It’s 1:45pm on an ordinary Wednesday in August.  A time when children returning home from summer day camps are cooling down with orange or berry flavored popsicles. A time when the sun is lazily strolling through a clear blue sky, too warm and weary to move any faster.

It’s a carefree time for most. But not for my brother.

Papa is sitting on the sofa slightly slumped over, his eighty-one-year-old spine yielding like an old, soft coat hanger to the weight of end-stage congestive heart failure, kidney disease and Parkinson’s. His signature salt and pepper beret hangs low over his forehead, covering his eyes.

After a few friends and relatives leave, my brother assumes he is just resting.

Until he moves closer to tap Papa on the shoulder, and Papa completely keels over like a marionette no longer guided by higher hands.

****
​
On Monday, two days before Papa dies, I receive a phone call from him.

“I miss you.”

His voice is magnetic, drawing me out of the embodied, grounded place I’m trying to reach. I hold the memories of this man’s significance in my life at bay; they are visitors I am not ready to confront. Right now, I’m at the gynecologist’s office waiting in an exam room to discuss treatment options for perimenopause. The appointment was rescheduled after I missed the last one visiting him in the hospital.

“I miss you too, Papa.” The response manages to push its way past the conglomerate rock of emotions stuck in my throat.

Seconds later, Dr. M rushes in like a whirlwind, eyes me on the phone, and backs out of the exam room. Clearly my phone call is more important than her services. I’m not sure I agree.

“Papa, I need to go. I’m at the gynecologist’s office. Call you later.”
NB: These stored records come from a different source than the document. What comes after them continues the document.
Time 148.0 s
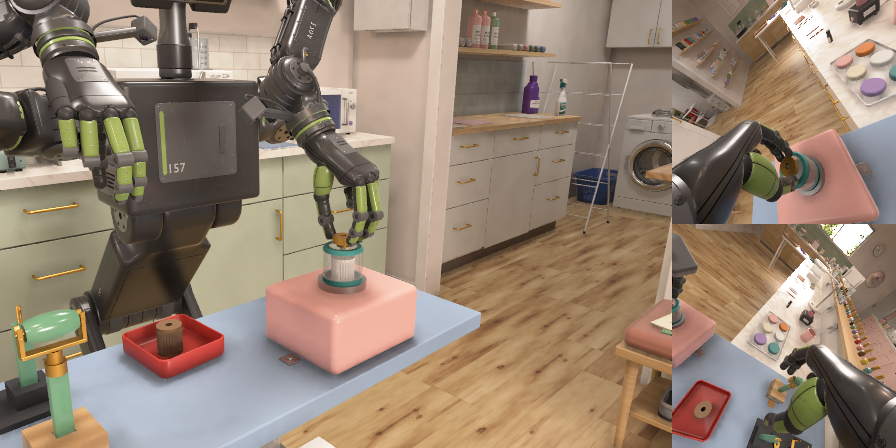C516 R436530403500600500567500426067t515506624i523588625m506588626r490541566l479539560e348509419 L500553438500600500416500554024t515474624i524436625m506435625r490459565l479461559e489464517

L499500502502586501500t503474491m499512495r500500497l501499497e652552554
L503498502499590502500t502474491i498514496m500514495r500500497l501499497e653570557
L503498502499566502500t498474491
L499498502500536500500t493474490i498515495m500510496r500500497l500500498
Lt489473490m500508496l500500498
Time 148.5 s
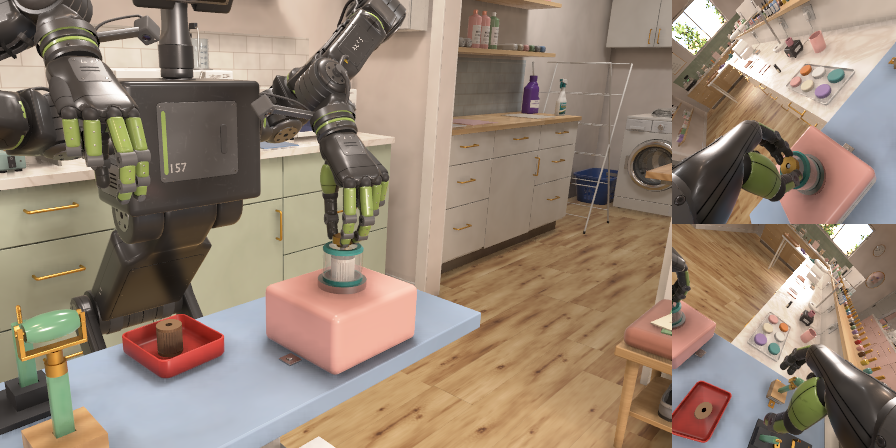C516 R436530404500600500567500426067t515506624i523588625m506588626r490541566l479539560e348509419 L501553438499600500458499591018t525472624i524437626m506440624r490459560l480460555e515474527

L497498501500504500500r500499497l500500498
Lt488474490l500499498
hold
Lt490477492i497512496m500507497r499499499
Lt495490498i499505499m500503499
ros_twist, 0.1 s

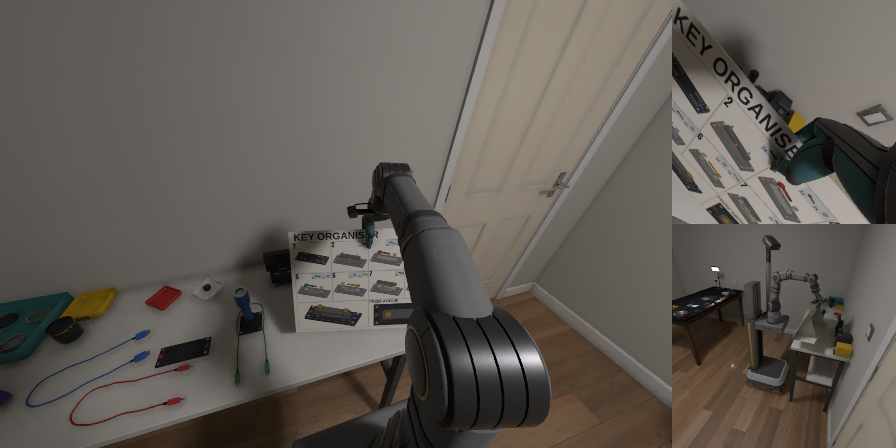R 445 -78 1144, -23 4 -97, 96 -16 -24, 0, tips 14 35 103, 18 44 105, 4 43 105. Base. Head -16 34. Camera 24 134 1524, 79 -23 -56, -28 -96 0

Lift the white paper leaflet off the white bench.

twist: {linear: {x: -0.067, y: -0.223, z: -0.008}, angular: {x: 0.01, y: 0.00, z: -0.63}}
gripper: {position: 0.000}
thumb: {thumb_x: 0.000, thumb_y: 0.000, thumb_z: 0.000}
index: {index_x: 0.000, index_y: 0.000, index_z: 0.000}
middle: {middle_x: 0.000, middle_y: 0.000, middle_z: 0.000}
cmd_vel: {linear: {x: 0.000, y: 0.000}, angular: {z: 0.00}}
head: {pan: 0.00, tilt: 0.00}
Tenderness for my own wellbeing, my own healing process pulls me away from the call. Perimenopause is changing my inner landscape so much, that I feel like a foreigner inhabiting a strange body. But the force of guilt is equally strong. My nervous system is flooded with intense feelings, sacroiliac joints burning from prolonged sitting with Papa at the hospital for several hours and at my brother’s place now that he is home on Hospice.
​
Papa is still dying. After several hospitalizations for congestive heart failure, his heart is more susceptible to fatal arrythmias that can only be managed in an acute setting. As much as Papa wishes to prolong his life, quality of life outside of a hospital with loved ones is most important to him.
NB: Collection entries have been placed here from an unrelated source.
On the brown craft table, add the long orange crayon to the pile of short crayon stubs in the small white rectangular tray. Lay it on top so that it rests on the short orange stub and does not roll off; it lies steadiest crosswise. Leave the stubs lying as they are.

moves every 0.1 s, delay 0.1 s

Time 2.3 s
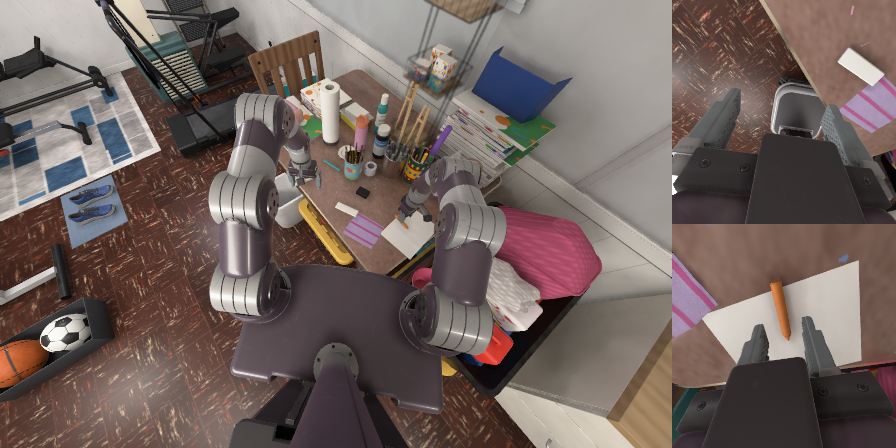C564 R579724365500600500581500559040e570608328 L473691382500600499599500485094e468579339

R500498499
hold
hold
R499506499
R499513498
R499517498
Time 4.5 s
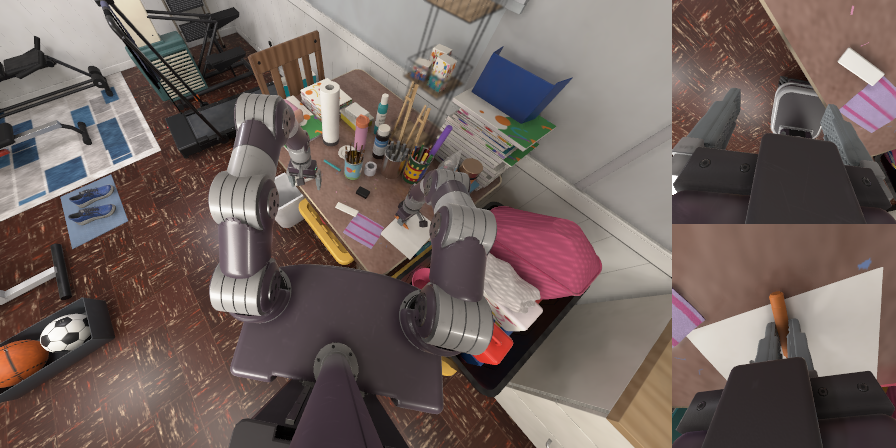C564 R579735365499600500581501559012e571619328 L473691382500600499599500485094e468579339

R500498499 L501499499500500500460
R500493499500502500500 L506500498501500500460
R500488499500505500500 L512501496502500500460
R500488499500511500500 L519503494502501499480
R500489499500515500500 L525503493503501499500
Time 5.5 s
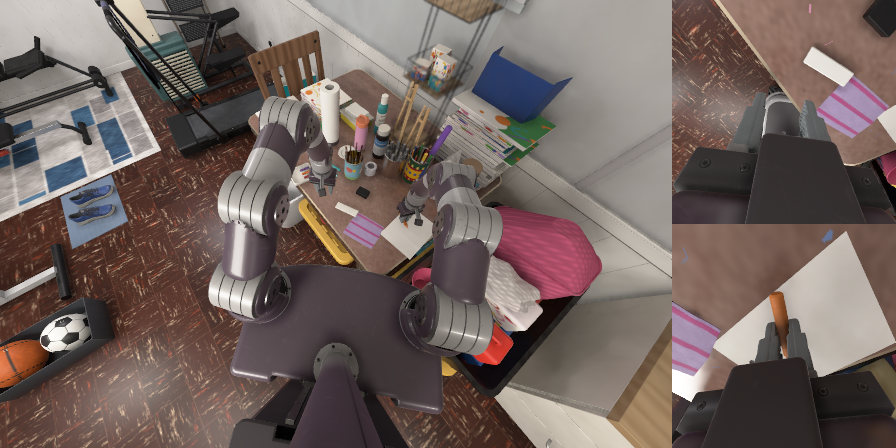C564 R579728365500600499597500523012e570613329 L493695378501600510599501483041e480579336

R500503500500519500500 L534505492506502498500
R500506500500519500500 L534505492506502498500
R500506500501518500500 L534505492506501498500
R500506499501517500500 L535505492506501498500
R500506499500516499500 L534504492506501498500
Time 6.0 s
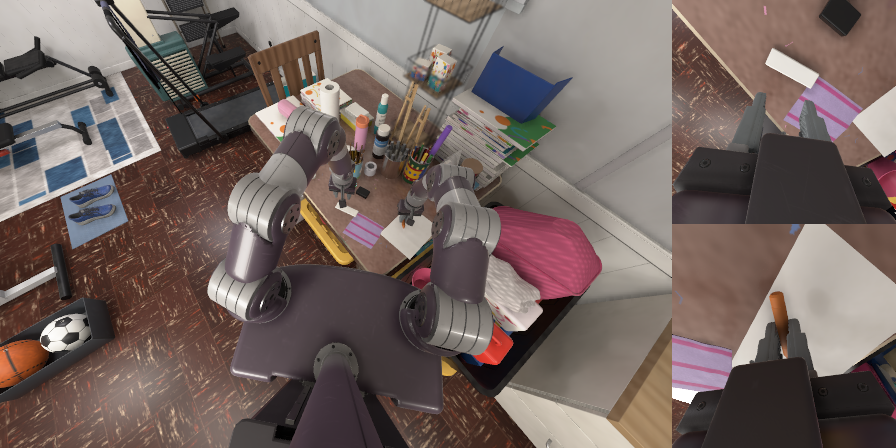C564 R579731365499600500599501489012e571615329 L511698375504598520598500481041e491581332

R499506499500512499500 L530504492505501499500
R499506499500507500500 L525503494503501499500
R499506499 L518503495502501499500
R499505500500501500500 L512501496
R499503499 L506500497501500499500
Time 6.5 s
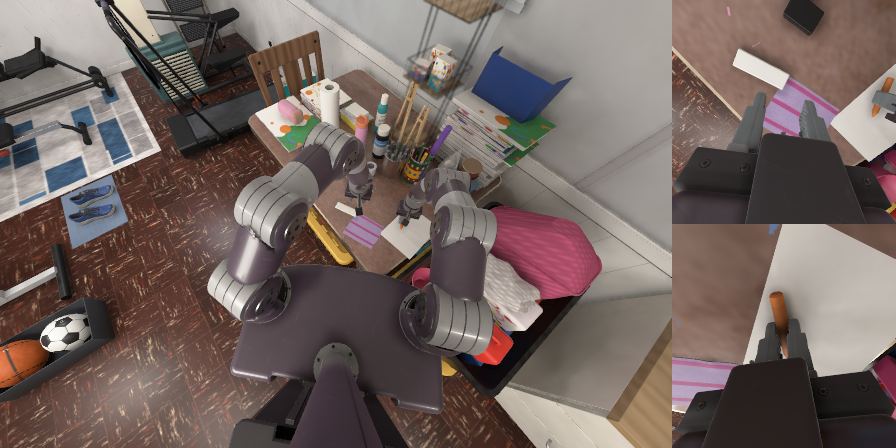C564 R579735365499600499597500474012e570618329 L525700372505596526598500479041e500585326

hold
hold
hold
My thoughts are interrupted by a soft knock on the door. Dr. M reenters the exam room. I guess I’ve decided to stay. It seems like a logical decision, and my heart yearns for more guidance.

As I’m driving home from the appointment, I try to call Papa back. My sister-in-law answers. “He’s sleeping.”
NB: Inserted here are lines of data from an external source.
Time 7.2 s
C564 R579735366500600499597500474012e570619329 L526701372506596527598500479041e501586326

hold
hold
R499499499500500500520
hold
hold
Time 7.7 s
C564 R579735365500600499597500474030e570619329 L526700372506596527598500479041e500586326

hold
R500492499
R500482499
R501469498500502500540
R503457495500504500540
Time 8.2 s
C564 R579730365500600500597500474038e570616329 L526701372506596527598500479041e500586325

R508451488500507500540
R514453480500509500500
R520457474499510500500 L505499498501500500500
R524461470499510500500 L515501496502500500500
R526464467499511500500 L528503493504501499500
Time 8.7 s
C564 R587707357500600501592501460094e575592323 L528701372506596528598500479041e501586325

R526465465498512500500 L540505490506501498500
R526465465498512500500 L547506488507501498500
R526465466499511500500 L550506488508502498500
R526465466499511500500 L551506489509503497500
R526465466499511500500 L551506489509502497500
“I’ll try to call him later.”

*****

I work on Tuesday and Wednesday to see a backlog of patients trying to catch up on two years of delayed medical care since the onset of COVID. They’re still afraid of the virus and all its variants, but cancer, complex pain, and confounding mental illnesses are strong competitors. My heart feels even more fragmented trying to meet everyone’s demands. Am I caring for anyone successfully?

The opportunity to call Papa later never comes. I am not there. I don’t get to say goodbye.

“Well, whose fault is that?”, my inner critic chastises. “You’re SO selfish, always putting your needs before others, even the man who raised you like his own daughter. You left your cousin brother alone to face his death. How could you?”

Another voice tiptoes into the conversation. This one feels like it’s coming from an older, wiser place. It might even be ancestral. “Dear One, it’s true you were not physically there in his last moments. You were consciously caring for so many depleted beings. Can you remember the times you were present to care for Papa in meaningful ways?”

I don’t see Papa again until my brother, sister-in-law, and I dress him in traditional white clothing at the funeral home for the final viewing before cremation. His skin is oddly smooth from the effects of funeral makeup, but it can’t hide the slight tension in his jaw, as if he is still objecting to this unsolicited outcome.

Memories that were once conveniently sequestered can no longer be held back. A shy eighteen-month-old girl arriving with her mother from India after her parents separated, trusting a strange man (her maternal uncle) at the airport to embrace her as one of his very own. Frequent trips to Yosemite and other national parks, weekend trips to Golden Gate Park and Ocean Breach in San Francisco where Papa instilled a deep reverence for the natural world and Gandhi’s principle of compassionate action in me. The time when he drove down from San Francisco to Los Angeles in my gap year between college and medical school, because I had contracted tonsillitis with a nasty secondary allergic reaction to the antibiotic, and I had begged him to come.

Flooded with guilt and grief, I question him silently. “Papa, am I worthy of this rite?”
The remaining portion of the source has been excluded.